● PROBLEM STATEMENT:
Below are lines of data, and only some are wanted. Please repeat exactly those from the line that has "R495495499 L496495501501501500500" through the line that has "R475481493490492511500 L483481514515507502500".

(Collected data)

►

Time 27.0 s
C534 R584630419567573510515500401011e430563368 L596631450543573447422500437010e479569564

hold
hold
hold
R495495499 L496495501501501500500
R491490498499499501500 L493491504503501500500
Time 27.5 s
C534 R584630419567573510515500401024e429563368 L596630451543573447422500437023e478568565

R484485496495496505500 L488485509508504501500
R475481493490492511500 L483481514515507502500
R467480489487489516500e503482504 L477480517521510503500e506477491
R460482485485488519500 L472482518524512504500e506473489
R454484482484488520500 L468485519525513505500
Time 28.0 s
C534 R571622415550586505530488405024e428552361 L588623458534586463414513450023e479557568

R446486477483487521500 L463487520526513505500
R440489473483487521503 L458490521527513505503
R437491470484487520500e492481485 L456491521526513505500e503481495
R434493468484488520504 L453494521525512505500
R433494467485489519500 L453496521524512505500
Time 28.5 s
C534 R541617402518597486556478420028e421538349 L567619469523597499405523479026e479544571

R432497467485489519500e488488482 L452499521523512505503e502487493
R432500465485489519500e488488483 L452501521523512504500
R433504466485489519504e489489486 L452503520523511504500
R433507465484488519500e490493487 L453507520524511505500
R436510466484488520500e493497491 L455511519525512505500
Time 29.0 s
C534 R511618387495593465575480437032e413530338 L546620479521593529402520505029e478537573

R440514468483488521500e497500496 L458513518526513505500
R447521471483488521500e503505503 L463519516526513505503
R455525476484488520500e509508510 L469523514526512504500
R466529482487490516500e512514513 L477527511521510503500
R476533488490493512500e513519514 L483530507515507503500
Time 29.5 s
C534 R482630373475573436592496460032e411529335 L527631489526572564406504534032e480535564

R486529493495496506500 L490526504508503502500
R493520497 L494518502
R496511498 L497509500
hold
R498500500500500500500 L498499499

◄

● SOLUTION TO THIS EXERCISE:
R495495499 L496495501501501500500
R491490498499499501500 L493491504503501500500
Time 27.5 s
C534 R584630419567573510515500401024e429563368 L596630451543573447422500437023e478568565

R484485496495496505500 L488485509508504501500
R475481493490492511500 L483481514515507502500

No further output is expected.